This is an intercept making much more sense.

You can shift the X input by a certain value but you can also re-scale them.
This can be useful when one unit is quite large and we would prefer a finer unit.
For example, in our case, one carat is worth of almost 4K SIN$ and could make sense to talk about tenth of carats (= 1/10).



In [14]:

    
Xtenth = diamondData.carats *10 # rescale the X



In [15]:

    
Xtenth = sm.add_constant(Xtenth)
tenthModel = sm.OLS(diamondData.price, Xtenth).fit() # again fit the model
tenthModel.params









    Out[15]:





const    -259.625907
carats    372.102485
dtype: float64

The intercept is the same as in the original model, only the slope coefficient is divided by 10.
This is always valid when you re-scale the X values.

We expect a 372.102 (SIN) dollar change in price for every 1/10th of a carat increase in mass of diamond.

Predicting the price of a diamond

Once we have a model of the relation, we can use it for predictions.
The statsmodel package has a method predict() associated to each model, that takes a new set of input and will output the predicted values, according to the model.

Let's say that I want to buy a 0.2 carats diamond. How much should I expect it to cost?

I can use the beta parameters estimated by the model and just putting them into the linear regression formula:



In [16]:

    
simpleModel.params[0] + 0.2*simpleModel.params[1]









    Out[16]:





484.57906311853975

I expect to pay around 485 SIN $.

Or I can use the predict() function available in the statsmodel package:



In [17]:

    
newDiamond = [1, 0.2] # remember to add always the intercept!



In [18]:

    
simpleModel.predict(newDiamond)









    Out[18]:





array([ 484.57906312])

It's also possible to pass a list of values to predict:



In [19]:

    
newDiamonds = sm.add_constant([0.16, 0.27, 0.34]) # add the intecept



In [20]:

    
simpleModel.predict(newDiamonds)









    Out[20]:





array([  335.73806906,   745.05080273,  1005.52254234])

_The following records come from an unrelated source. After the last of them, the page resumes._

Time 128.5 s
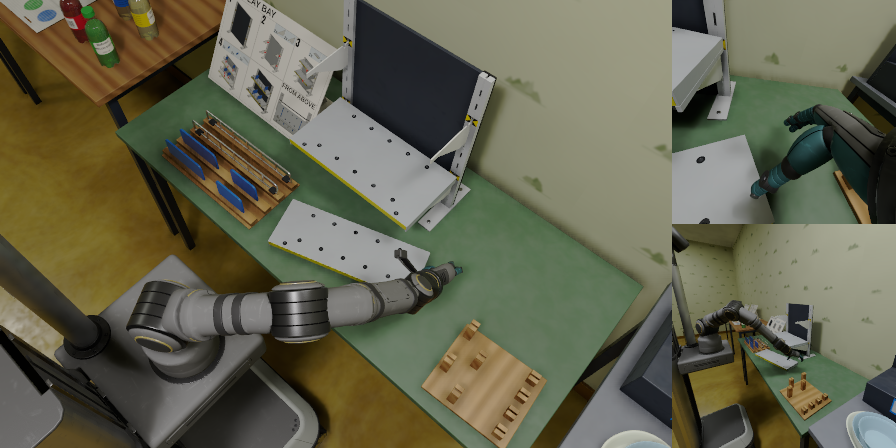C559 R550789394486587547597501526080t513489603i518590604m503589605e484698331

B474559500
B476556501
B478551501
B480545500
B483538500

Result: for 0.16, 0.27, and 0.34 carats, we predict the prices to be 335.74, 745.05, 1005.52 (SIN) dollars

Model fit

How strong is the relationship?

We know that there is a relationship between diamonds carats and prices, we would like to know the strength of this relationship. In other words, given a certain diamond weight, can we predict the price with a high level of accuracy? This would be a strong relationship. Or is a prediction of prices based on weight only slightly better than a random guess? This would be a weak relationship.

Residuals

As we have seen previously, the residuals are the difference between the observed (y) and the predicted outcome (y_hat):



In [21]:

    
y = diamondData.price



In [22]:

    
y_hat = simpleModel.fittedvalues



In [23]:

    
max (abs (y - y_hat))









    Out[23]:





85.158566087530232

Conveniently, residuals are also stored in the results attribute resid:



In [24]:

    
residuals = simpleModel.resid



In [25]:

    
max(abs(residuals))









    Out[25]:





85.158566087530232

85 SIN$ (per defect or excess) is the biggest difference done by the model.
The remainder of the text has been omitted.